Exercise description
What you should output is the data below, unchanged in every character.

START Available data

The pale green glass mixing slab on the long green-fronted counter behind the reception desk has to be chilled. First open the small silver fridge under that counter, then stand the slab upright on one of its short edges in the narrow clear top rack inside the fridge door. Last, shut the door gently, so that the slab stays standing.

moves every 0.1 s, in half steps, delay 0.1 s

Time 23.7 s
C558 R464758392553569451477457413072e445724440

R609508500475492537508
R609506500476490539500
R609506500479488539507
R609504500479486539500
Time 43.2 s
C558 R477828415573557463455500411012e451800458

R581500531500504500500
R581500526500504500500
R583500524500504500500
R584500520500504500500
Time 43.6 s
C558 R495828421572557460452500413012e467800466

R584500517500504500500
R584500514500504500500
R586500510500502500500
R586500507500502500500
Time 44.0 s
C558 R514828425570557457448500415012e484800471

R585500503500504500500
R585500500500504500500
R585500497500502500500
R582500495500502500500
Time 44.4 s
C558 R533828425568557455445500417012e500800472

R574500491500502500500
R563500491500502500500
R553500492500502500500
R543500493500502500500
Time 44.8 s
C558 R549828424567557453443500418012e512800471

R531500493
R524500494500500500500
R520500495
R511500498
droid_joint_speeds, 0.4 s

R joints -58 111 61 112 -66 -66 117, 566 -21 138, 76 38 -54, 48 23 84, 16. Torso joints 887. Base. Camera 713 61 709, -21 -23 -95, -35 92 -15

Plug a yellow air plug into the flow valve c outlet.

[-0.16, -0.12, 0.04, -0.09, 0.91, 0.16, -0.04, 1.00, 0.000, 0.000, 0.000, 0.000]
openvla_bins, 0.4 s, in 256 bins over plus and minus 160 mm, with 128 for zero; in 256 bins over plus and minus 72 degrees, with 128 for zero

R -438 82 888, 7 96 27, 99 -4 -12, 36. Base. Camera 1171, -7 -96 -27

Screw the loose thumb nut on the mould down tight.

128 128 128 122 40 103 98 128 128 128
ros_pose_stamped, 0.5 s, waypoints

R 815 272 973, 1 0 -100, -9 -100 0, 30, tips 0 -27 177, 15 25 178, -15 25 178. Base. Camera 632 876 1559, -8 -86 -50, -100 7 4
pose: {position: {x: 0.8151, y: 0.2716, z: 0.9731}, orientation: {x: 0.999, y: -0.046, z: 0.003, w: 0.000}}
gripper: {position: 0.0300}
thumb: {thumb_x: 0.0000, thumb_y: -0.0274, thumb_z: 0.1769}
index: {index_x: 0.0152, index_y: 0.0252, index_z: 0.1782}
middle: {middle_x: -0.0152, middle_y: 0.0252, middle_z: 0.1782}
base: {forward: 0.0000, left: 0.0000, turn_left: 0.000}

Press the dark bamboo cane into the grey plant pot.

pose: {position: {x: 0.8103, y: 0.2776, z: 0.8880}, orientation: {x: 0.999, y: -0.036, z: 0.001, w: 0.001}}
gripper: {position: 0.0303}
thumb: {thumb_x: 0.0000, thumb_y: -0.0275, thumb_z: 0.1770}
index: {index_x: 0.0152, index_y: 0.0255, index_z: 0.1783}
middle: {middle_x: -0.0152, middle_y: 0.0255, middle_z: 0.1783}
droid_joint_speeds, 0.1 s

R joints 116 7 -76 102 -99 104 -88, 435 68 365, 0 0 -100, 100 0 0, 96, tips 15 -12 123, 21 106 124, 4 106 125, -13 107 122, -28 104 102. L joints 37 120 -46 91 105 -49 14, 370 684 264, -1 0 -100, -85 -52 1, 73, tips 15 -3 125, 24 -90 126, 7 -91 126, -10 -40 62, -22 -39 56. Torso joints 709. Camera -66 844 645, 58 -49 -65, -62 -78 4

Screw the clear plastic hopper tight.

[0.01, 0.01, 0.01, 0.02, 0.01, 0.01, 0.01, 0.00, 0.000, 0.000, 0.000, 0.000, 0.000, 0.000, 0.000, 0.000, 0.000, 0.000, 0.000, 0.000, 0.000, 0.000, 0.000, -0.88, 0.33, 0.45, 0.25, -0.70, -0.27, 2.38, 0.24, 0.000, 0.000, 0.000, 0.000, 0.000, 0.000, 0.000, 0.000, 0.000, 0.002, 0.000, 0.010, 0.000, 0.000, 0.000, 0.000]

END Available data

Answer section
The pale green glass mixing slab on the long green-fronted counter behind the reception desk has to be chilled. First open the small silver fridge under that counter, then stand the slab upright on one of its short edges in the narrow clear top rack inside the fridge door. Last, shut the door gently, so that the slab stays standing.

moves every 0.1 s, in half steps, delay 0.1 s

Time 23.7 s
C558 R464758392553569451477457413072e445724440

R609508500475492537508
R609506500476490539500
R609506500479488539507
R609504500479486539500
Time 43.2 s
C558 R477828415573557463455500411012e451800458

R581500531500504500500
R581500526500504500500
R583500524500504500500
R584500520500504500500
Time 43.6 s
C558 R495828421572557460452500413012e467800466

R584500517500504500500
R584500514500504500500
R586500510500502500500
R586500507500502500500
Time 44.0 s
C558 R514828425570557457448500415012e484800471

R585500503500504500500
R585500500500504500500
R585500497500502500500
R582500495500502500500
Time 44.4 s
C558 R533828425568557455445500417012e500800472

R574500491500502500500
R563500491500502500500
R553500492500502500500
R543500493500502500500
Time 44.8 s
C558 R549828424567557453443500418012e512800471

R531500493
R524500494500500500500
R520500495
R511500498
droid_joint_speeds, 0.4 s

R joints -58 111 61 112 -66 -66 117, 566 -21 138, 76 38 -54, 48 23 84, 16. Torso joints 887. Base. Camera 713 61 709, -21 -23 -95, -35 92 -15

Plug a yellow air plug into the flow valve c outlet.

[-0.16, -0.12, 0.04, -0.09, 0.91, 0.16, -0.04, 1.00, 0.000, 0.000, 0.000, 0.000]
openvla_bins, 0.4 s, in 256 bins over plus and minus 160 mm, with 128 for zero; in 256 bins over plus and minus 72 degrees, with 128 for zero

R -438 82 888, 7 96 27, 99 -4 -12, 36. Base. Camera 1171, -7 -96 -27

Screw the loose thumb nut on the mould down tight.

128 128 128 122 40 103 98 128 128 128
ros_pose_stamped, 0.5 s, waypoints

R 815 272 973, 1 0 -100, -9 -100 0, 30, tips 0 -27 177, 15 25 178, -15 25 178. Base. Camera 632 876 1559, -8 -86 -50, -100 7 4
pose: {position: {x: 0.8151, y: 0.2716, z: 0.9731}, orientation: {x: 0.999, y: -0.046, z: 0.003, w: 0.000}}
gripper: {position: 0.0300}
thumb: {thumb_x: 0.0000, thumb_y: -0.0274, thumb_z: 0.1769}
index: {index_x: 0.0152, index_y: 0.0252, index_z: 0.1782}
middle: {middle_x: -0.0152, middle_y: 0.0252, middle_z: 0.1782}
base: {forward: 0.0000, left: 0.0000, turn_left: 0.000}

Press the dark bamboo cane into the grey plant pot.

pose: {position: {x: 0.8103, y: 0.2776, z: 0.8880}, orientation: {x: 0.999, y: -0.036, z: 0.001, w: 0.001}}
gripper: {position: 0.0303}
thumb: {thumb_x: 0.0000, thumb_y: -0.0275, thumb_z: 0.1770}
index: {index_x: 0.0152, index_y: 0.0255, index_z: 0.1783}
middle: {middle_x: -0.0152, middle_y: 0.0255, middle_z: 0.1783}
droid_joint_speeds, 0.1 s

R joints 116 7 -76 102 -99 104 -88, 435 68 365, 0 0 -100, 100 0 0, 96, tips 15 -12 123, 21 106 124, 4 106 125, -13 107 122, -28 104 102. L joints 37 120 -46 91 105 -49 14, 370 684 264, -1 0 -100, -85 -52 1, 73, tips 15 -3 125, 24 -90 126, 7 -91 126, -10 -40 62, -22 -39 56. Torso joints 709. Camera -66 844 645, 58 -49 -65, -62 -78 4

Screw the clear plastic hopper tight.

[0.01, 0.01, 0.01, 0.02, 0.01, 0.01, 0.01, 0.00, 0.000, 0.000, 0.000, 0.000, 0.000, 0.000, 0.000, 0.000, 0.000, 0.000, 0.000, 0.000, 0.000, 0.000, 0.000, -0.88, 0.33, 0.45, 0.25, -0.70, -0.27, 2.38, 0.24, 0.000, 0.000, 0.000, 0.000, 0.000, 0.000, 0.000, 0.000, 0.000, 0.002, 0.000, 0.010, 0.000, 0.000, 0.000, 0.000]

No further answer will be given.